Small talk won’t overcome our differences
For white people, especially middle-class, educated white people, perhaps a little small talk with your barista may overcome your political differences. Why is Warren’s point salient for white folks? Because their political differences, by and large, are not material and are too abstract. If relationships, or worse as Warren says, “small talk,” overcomes our political differences, then she is right that they are not significant.
But to suggest that “small talk” is a way to overcome our political differences to victims of racism is, in fact, a white supremacist viewpoint. When people try, and many have, to make disembody my politics, they are oppressing me, gaslighting me, and traumatizing me. They are making me second guess my lived experience because of their fragility. The pain I’ve incurred because of this is devastating, which is why I viscerally reacted to Warren’s racist newsletter.
My body contains politics. Overcoming political differences means defeating racism, not making small talk with your barista. Political differences are only erased via relationships if those differences are abstract, so it is a product of white supremacy to suggest this.

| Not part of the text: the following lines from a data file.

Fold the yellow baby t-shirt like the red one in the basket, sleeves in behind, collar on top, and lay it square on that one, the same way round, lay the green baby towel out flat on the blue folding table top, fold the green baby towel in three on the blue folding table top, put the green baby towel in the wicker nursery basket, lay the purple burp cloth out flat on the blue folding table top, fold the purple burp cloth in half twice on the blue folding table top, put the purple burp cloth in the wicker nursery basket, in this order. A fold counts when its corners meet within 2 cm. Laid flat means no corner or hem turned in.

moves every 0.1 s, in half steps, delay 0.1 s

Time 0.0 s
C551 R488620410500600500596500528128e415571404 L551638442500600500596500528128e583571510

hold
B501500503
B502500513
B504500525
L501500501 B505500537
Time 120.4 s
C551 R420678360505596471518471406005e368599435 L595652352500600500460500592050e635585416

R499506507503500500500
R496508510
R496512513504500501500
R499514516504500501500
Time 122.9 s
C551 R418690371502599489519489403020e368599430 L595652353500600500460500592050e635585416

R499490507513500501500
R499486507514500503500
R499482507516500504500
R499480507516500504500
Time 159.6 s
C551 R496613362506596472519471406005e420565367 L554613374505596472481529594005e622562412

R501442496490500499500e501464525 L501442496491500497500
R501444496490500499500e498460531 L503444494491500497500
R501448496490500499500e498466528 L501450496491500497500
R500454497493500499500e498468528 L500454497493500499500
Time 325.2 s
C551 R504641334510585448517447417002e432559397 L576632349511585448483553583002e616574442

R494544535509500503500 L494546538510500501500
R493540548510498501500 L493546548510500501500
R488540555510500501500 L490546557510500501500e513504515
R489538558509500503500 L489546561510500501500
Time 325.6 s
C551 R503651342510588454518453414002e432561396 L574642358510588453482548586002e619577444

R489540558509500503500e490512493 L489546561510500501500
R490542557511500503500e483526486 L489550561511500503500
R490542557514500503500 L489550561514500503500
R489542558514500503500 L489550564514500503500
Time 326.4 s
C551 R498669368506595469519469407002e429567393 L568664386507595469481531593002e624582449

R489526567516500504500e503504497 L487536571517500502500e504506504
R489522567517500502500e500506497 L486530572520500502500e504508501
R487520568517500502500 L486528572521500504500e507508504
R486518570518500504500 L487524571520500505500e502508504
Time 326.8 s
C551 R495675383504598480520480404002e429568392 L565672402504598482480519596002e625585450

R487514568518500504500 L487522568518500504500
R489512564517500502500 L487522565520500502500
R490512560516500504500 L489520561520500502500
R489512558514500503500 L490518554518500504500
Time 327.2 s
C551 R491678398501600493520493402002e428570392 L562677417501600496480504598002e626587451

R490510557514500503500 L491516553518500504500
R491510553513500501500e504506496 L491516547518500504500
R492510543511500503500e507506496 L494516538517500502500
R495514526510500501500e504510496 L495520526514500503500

Unity without repentance is white supremacy
Again, Warren’s newsletter, as well as French’s, is intent on minimizing our differences, and convincing white people to stay united, at the expense of their BIPOC siblings. It is damaging to antiracism to convince would-be allies that their alliance is rooted in immaterial political differences, or progressive talking points, or merely ideology. I want to say it more clearly: telling white allies that their antiracism is just ideological, and not rooted in solidarity with people of color, is white supremacy. It is whiteness. And that is the force that polarizes us.
Fancying themselves as uniters, French and Warren’s brand of white supremacy, furthers our divisions and alienates minorities. Their interest is not in rooting our white supremacy, but glossing over it as an issue that progressives made out of nothing. Theirs is not a far cry from right-winger hysteria about critical race theory. So, for those who refuse to take a side, and those who side with white supremacy, I, personally, do not see a material difference.

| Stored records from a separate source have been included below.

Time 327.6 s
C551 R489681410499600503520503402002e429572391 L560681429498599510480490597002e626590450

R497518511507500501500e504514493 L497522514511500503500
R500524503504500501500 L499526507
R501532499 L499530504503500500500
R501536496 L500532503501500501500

Jesus emphasizes our differences to transform us
Jesus takes a much different posture than these two Christian commentators, who also represent common Christian political commentary, including many in my own church (which is why I am writing this at all). Jesus doesn’t minimize differences between enemies, he hyperbolizes them. Heschel called it “prophetic hyperbole.” Jesus exaggerates differences to make it clear that to side with him, means siding with the oppressed. He never disembodies or dematerializes differences for the sake of unity. Jesus turns “thought crimes,” such as anger, into material sins such as murder. He argues that lust is equivalent to adultery. He radically changes how we think, to transform us. Dematerializing and disembodying our politics to curb anxiety maintains the status quo and does nothing to transform our society or uproot racism. In fact, it maintains it.
Jesus knows the cost of following him. He asks his followers to give up everything to do so. That doesn’t just mean material possessions, but our homes, our fields, even our relationships with our families. The idea that relational love can overcome our differences is antithetical to the Gospel because Jesus expects that following him in the way and carrying our cross will collect us enemies, people who persecute us and divide us from our family. If we don’t face any resistance for the work we are doing, it is hardly going to be transformational. Rather, it will continue to make Christianity an irrelevant faith, at best, and one that is actively spreading white supremacy at worst.